出勤して席に着いたとたんに鳴った電話を見て、僕はもしやと思いました。
...思ったとおり、渉が息をひきとったという連絡でした。
渉は僕が東京へ戻る数日前から様態が悪くなり、集中治療室に入っていました。
東京に帰る前の日に病院に行き、ガラスの窓越しに渉の姿を確認し、声もかけられないまま帰ったのを今更ながら後悔しました。
そのまま、会社を休ませてもらい、地元にとんぼ返り。
夜、空港に着いた僕を友達が迎えに来てくれていました。
そしてそのまま渉が眠る斎場に。
涙も何も出ませんでした。
ほんとに渉は白血病だったのか?
ほんとは元気だったのに、抗がん剤治療をさせられたせいでこんなにも弱って、そしてまったくそんな必要ないのに骨髄移植をされて、拒絶反応で殺されたんじゃないのか?
だって、あんなに元気だったのに。
僕はそんな風に思っていました。
渉がまだ集中治療室に入っていなかったとき、ちょうどそのとき、僕は地元の企業から書類選考合格の連絡を受けていました。
すぐにそのことを渉に連絡して相談してみました。
渉は自分のことのように
「面接受けた方がぜったいいいって。

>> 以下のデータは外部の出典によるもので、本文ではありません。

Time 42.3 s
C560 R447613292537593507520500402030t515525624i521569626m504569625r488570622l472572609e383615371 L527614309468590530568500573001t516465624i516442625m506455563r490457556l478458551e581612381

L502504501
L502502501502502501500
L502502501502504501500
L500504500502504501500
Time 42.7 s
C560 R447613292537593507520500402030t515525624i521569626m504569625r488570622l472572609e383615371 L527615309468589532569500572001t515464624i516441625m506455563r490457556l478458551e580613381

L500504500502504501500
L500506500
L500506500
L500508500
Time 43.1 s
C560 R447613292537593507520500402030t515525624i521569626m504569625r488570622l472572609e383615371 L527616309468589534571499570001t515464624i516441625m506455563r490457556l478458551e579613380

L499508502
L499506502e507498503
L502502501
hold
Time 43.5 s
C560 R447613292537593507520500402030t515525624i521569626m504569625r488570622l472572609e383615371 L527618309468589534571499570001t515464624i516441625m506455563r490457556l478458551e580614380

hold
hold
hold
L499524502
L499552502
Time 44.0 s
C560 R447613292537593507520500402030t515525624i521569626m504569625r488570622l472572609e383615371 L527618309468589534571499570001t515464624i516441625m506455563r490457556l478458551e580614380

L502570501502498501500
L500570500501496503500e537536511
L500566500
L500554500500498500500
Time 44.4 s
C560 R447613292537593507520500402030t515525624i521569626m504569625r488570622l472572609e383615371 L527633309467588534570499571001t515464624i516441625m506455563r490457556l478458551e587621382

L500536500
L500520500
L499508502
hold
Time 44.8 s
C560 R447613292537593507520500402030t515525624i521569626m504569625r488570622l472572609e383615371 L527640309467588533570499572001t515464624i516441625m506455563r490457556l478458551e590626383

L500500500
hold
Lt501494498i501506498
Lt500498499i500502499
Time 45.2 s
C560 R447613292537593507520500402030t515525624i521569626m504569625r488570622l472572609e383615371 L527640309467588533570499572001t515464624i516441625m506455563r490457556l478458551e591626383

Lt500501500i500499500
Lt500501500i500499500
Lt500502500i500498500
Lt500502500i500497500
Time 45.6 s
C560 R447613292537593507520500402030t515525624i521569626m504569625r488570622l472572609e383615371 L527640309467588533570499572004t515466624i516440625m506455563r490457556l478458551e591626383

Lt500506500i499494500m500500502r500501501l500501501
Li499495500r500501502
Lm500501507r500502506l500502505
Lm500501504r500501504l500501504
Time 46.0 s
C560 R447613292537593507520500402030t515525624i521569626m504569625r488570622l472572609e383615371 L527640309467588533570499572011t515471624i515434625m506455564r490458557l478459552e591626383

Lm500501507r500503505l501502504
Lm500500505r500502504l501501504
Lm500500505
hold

地元やし。そこ受かりー」
こんなメールを返信してくれました。
それが渉との最後のやりとりになるとは、その時はまったく考えもしませんでした。
僕は渉のその言葉通り、その会社に就職しました。
そして、そこで僕の人生に大きく関わることになるW氏と出会うことができました。
僕にとってはフツーではない波乱に跳んだ人生に渉がW氏を引き合わせてくれたのかもしれません。
一緒に仕事ができんくなってごめんねって。
その代わり、凄い人紹介するよって。